L’état ne va plus acheter la paix sociale par les subventions

Vers des difficultés génératrices de mécontentements

L’exercice 2017 l’a déjà prévu, la loi de finances 2018 l’a confirmé. Les prix des carburants et, par ricochet, ceux des transports, du tabac, des appareils électroménagers, d’Internet et des communications téléphoniques… sont révisés à la hausse. Autant de produits que les consommateurs paieront plus cher durant l’année en cours qui s’annonce des plus dures pour le petit peuple, à qui l’on demande de serrer la ceinture. La chute des prix du pétrole aidant, la situation des finances publiques est telle qu’il est aujourd’hui impossible pour l’État de poursuivre sa stratégie d’achat de la paix sociale par le biais des subventions. D’où la contrainte d’élaborer et de mettre en œuvre une politique d’austérité que les pouvoirs publics dictent à la population. Le gouvernement a opté pour le financement non conventionnel appelé communément “planche à billets”. Or, qui dit planche à billets dit aussi dépréciation de la valeur de la monnaie locale et, par conséquent, une inflation certaine. Et c’est la population qui subirait de plein fouet l’impact de cette politique à travers  la cherté de la vie et l’appauvrissement des ménages.

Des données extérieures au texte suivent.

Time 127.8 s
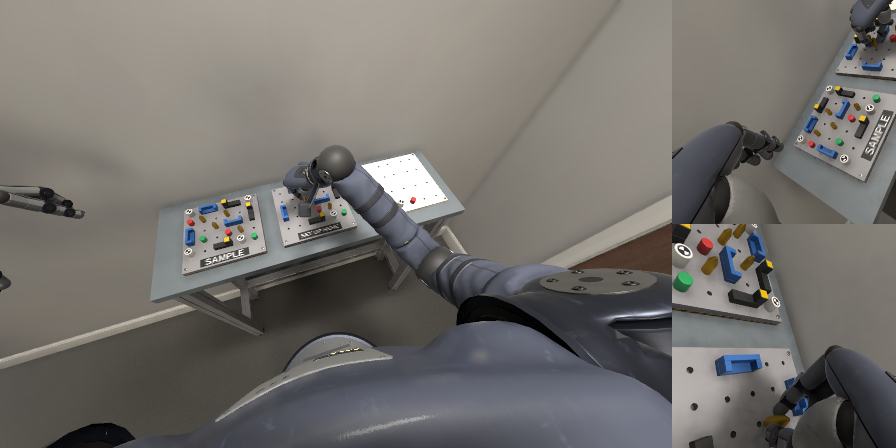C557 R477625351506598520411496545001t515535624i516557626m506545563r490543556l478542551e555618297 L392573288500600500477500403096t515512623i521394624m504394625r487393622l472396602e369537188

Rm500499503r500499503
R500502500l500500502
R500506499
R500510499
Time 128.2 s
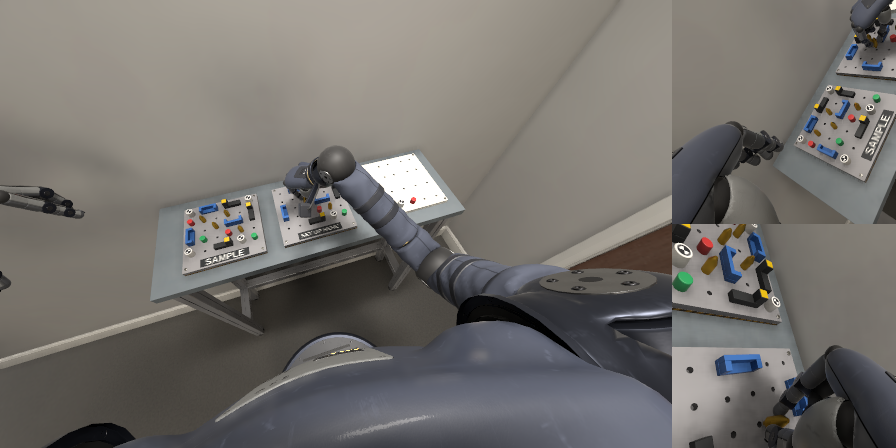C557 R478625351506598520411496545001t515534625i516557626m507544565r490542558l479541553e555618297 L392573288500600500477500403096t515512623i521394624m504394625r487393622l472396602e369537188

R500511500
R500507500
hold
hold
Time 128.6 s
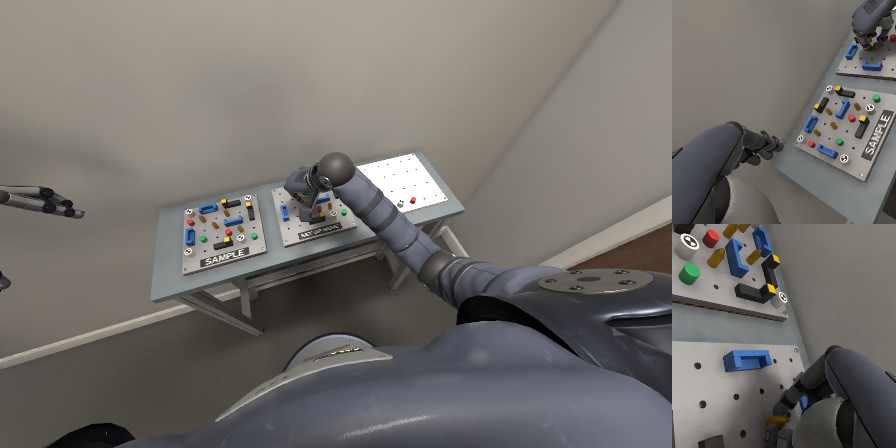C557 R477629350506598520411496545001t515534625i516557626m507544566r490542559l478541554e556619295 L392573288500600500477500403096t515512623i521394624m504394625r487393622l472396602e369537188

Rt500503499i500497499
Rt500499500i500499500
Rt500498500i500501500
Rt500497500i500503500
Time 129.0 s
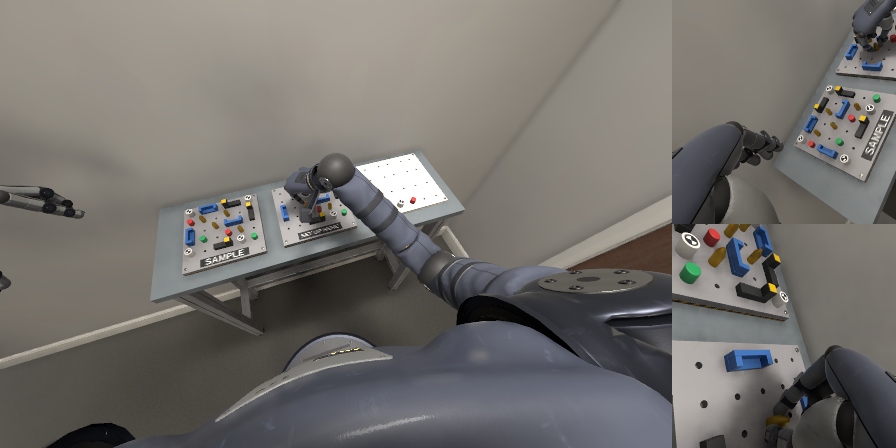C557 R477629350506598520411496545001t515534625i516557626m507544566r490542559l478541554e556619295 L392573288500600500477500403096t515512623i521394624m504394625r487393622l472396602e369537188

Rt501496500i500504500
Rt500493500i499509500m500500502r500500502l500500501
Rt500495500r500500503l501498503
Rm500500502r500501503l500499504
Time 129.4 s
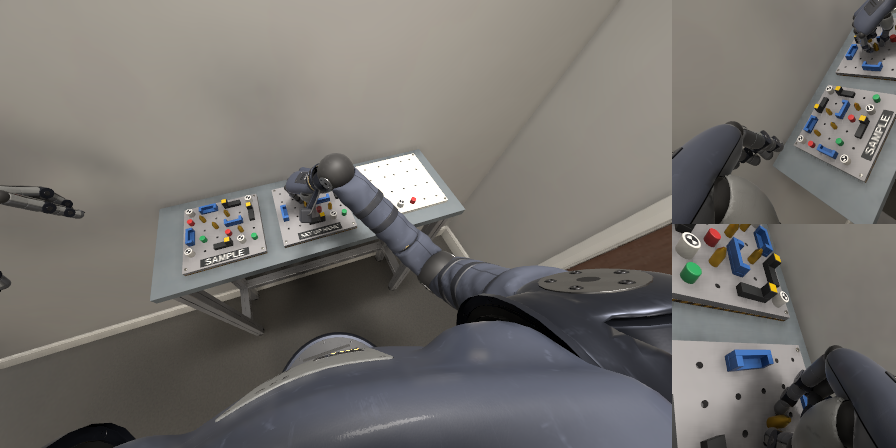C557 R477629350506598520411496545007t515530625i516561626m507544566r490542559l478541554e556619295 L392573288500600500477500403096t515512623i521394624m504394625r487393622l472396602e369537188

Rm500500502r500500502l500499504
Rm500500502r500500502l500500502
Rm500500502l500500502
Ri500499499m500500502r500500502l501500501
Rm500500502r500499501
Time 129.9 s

En choisissant cette option de financement, l’État compromet une partie du pouvoir d'achat et du niveau de vie des citoyens. La planche à billets pourrait entraîner un processus inflationniste difficile à contrôler. Mais elle  peut être une solution maîtrisable si elle est destinée à relancer l’économie nationale, quand bien même elle engendre une petite inflation. L’économiste, le Pr Chafir Ahmine, estime que cette démarche nécessite une vision claire de ce que l’État fera de cet argent imprimé suivant des échéances bien précises. Si le financement est injecté dans des secteurs productifs, il y aura l’effet multiplicateur, c’est-à-dire qu’il créera une valeur ajoutée, une richesse et des postes d’emploi, voire une croissance économique à terme. Cependant, “si cet argent est réservé à l’importation, l’Algérie financera indirectement l’économie des autres pays”, déplore cet expert. Pour le Pr Ahmine, toute émission de billet doit être contrôlée, réfléchie et planifiée pour éviter toute inflation continue. L’année 2018 s’annonce difficile pour le citoyen, affirme l’universitaire, d’autant plus que le marché national souffre d’un manque flagrant de régulation, laissant libre champ à la spéculation.


B. K.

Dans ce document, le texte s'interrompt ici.